一系列的交代批判後就是定罪處罰。根據我交心中有對黨不滿﹑對「大躍進」有異議﹑對蘇共赫魯曉夫整垮馬林科﹑布爾加寧等事件認識為派系鬥爭等內容﹐加給我的罪名是「反黨﹑反社會主義﹑反人民﹑反對全世界共產勞工運動的領導核心蘇共中央…」。我對此心裡也覺可笑﹐我連個黨員也不是﹐有何力量去反「全世界共產勞工運動的領導核心蘇共中央」呢﹖但為了符合「提得高」之標準﹐也只好表示同意。處分是撤除副股長的職務﹐降一級﹐由行政22級降至23級﹐工資從57元人民幣降為49元﹐下放農村勞動改造。
於是我便與財務戰線其他十幾位經歷相似的「戰友」﹐下放到縣的最邊遠﹑最落後的大隊勞動改造了一年﹐再抽調去「整風整社」。其後平反﹐認為我的錯誤被夸大了﹐恢復原級﹐補回被扣工資﹐但不安排職務。文革中我已被調至另一縣﹐而我步步為營﹐未受批判。
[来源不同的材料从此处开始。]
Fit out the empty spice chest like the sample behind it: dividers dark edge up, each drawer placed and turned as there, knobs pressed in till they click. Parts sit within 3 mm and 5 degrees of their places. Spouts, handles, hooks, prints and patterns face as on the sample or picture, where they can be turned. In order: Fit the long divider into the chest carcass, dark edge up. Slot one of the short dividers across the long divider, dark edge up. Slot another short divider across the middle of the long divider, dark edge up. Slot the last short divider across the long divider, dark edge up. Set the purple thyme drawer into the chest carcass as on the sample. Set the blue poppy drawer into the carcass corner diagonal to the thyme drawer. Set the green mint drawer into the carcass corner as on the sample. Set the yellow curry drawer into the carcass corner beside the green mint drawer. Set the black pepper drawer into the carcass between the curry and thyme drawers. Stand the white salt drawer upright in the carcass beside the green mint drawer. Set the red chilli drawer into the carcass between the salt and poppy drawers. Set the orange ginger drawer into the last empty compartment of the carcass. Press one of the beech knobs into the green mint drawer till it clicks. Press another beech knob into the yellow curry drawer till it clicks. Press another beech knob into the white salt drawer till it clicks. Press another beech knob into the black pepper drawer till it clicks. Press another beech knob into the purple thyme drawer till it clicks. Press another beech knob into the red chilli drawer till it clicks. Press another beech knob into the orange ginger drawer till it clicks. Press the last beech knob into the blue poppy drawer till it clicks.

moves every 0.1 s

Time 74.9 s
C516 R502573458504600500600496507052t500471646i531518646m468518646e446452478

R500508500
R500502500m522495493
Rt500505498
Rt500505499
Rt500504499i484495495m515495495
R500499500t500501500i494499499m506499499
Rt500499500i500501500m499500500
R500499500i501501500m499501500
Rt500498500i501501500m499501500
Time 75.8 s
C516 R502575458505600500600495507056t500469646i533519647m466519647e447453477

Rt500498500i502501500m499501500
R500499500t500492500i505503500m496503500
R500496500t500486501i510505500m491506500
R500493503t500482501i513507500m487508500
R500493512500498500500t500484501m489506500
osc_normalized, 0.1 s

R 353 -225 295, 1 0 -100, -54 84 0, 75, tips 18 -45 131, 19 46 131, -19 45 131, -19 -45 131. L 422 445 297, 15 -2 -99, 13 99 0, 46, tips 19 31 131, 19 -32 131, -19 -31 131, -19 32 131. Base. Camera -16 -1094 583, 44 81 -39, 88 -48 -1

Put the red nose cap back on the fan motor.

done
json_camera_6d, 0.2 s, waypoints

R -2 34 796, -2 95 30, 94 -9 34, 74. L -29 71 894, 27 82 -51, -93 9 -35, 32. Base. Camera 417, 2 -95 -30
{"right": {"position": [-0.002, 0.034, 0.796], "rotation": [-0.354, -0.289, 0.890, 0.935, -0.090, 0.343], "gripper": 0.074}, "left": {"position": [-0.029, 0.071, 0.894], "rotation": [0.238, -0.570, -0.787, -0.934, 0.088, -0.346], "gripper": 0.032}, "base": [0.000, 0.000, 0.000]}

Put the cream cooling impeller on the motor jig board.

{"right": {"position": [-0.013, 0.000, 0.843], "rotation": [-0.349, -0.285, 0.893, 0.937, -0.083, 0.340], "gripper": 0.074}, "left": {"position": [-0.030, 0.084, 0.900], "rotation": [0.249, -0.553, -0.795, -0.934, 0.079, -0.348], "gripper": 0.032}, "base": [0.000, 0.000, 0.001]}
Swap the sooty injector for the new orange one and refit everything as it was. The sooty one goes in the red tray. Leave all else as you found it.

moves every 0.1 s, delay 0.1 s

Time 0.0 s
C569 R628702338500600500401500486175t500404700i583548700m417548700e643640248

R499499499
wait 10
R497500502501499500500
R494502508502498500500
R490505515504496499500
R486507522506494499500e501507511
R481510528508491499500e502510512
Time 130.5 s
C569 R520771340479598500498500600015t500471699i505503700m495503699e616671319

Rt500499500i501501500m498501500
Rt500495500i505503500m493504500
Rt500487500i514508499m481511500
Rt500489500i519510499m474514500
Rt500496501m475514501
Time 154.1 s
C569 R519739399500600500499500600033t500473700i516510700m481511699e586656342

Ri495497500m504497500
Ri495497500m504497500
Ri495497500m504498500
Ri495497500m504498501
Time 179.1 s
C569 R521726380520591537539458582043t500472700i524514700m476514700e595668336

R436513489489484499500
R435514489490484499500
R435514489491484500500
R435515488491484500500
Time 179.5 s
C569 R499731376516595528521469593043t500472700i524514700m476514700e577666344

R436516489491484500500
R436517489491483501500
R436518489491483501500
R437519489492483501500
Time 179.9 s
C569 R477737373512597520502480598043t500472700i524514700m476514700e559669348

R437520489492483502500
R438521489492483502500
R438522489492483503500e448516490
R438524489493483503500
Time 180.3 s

其後毛死鄧掌權﹐凡海外關係有「家庭團聚﹑助理業務﹑繼承財產」要求者均可出國﹐我也獲得批准來美定居。
掙脫囚籠﹐喜獲自由﹐回思往事﹐如作大夢﹐寫有「無題」詩雲﹕
去本艱難住更難 丹心笨力兩凋殘
思親念友情無罄 受整挨批淚始幹
蟻陣邀功緣不結 牛棚認罪膽尤寒
爬羅躍跑秦關遠 登上蓬山望故山
2004年12月◇(//www.dajiyuan.com)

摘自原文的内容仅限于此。